HSBC Merchant Agreements Exposed

HSBC Merchant Agreements Exposed

HSBC and Household International has two general forms of merchant agreements with vendors. This pertains to your Best Buy credit card, Saks card, and over 60 other merchants. A list is on the bottom of the page. For this one may substitute the term vendor, merchant, and store interchangeably. Once may also substitute HSBC for Household. They are the same.

The first form, known as the “closed-end credit dealer agreement” or non-revolving loan, involved a one-time transaction between a vendor and a customer which resulted in the creation of an installment account, with the vendor agreeing to accept installment payments from the customers in return for the goods sold. At the time of sale, the customer would fill out an application for a closed-end loan, and the vendor would submit it to Household for approval. Household would then purchase the installment contract from the vendor and thus be entitled to receive the installment payments from the customer for the items purchased.

The second form, the “open-end” or revolving loan, involved a transaction in which a customer would complete an application for credit and submit it to Household at the time of, or prior to, the initial sale. Household would then issue to the customer a credit card, which the customer could use for multiple transactions, including sales of goods through the vendor. Household would also purchase the installment contract from the vendor and thus be entitled to receive the installment payments from the customer for the items sold by the vendor.

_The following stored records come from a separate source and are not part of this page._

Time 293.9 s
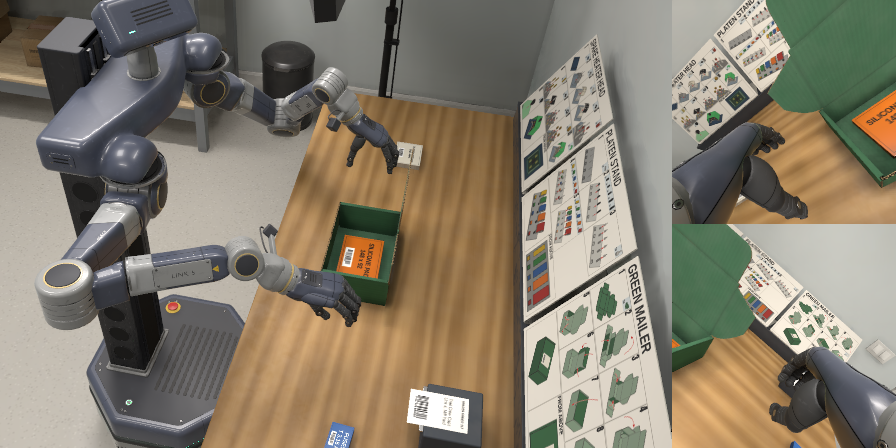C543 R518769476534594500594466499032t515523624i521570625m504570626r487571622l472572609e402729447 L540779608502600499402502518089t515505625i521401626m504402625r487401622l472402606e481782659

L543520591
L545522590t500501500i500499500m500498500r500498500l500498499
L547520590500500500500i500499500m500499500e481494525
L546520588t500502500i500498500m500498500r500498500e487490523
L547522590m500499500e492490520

Under both forms of transactions, customers filled out applications naming Household as the “Creditor,” which reviewed all applications and retained the power to approve or disapprove the credit applications. Household as the named Creditor ultimately extended credit directly to the customers. Then upon its purchase of the accounts pursuant to the merchant agreements with the vendors, Household acquired “full and legal ownership” of the customer accounts “without recourse” to the vendors.